Ubeyli Elif Derya
Department of Electrical and Electronics Engineering, Faculty of Engineering, TOBB Ekonomi ve Teknoloji Universitesi, 06530 Sögütözü, Ankara, Turkey.
J Med Syst. 2006 Dec;30(6):483-8. doi: 10.1007/s10916-006-9034-z.
This paper illustrates the use of combined neural network (CNN) models to guide model selection for diagnosis of internal carotid arterial (ICA) disorders. The ICA Doppler signals were decomposed into time-frequency representations using discrete wavelet transform and statistical features were calculated to depict their distribution.
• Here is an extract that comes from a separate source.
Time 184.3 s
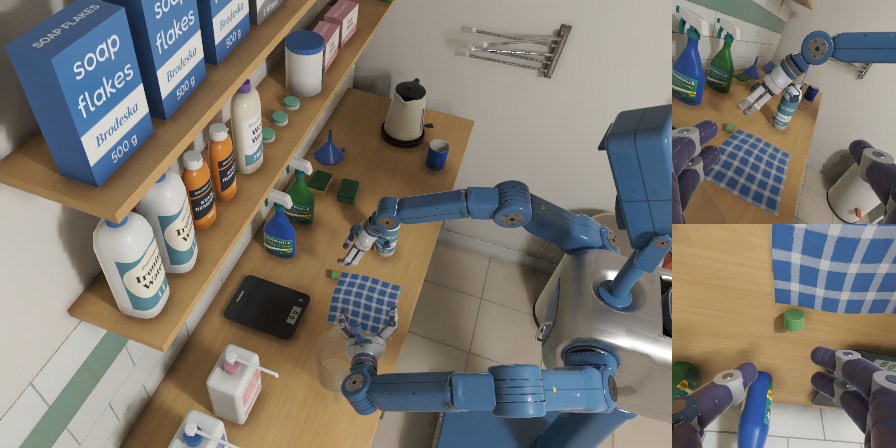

The first level networks were implemented for the diagnosis of ICA disorders using the statistical features as inputs. To improve diagnostic accuracy, the second level network was trained using the outputs of the first level networks as input data. The CNN models achieved accuracy rates which were higher than that of the stand-alone neural network models.
本文阐述了使用组合神经网络(CNN)模型来指导颈内动脉(ICA)疾病诊断的模型选择。利用离散小波变换将ICA多普勒信号分解为时频表示,并计算统计特征以描述其分布。以统计特征作为输入,实现了第一级网络用于ICA疾病的诊断。为提高诊断准确性,使用第一级网络的输出作为输入数据来训练第二级网络。CNN模型所达到的准确率高于独立神经网络模型。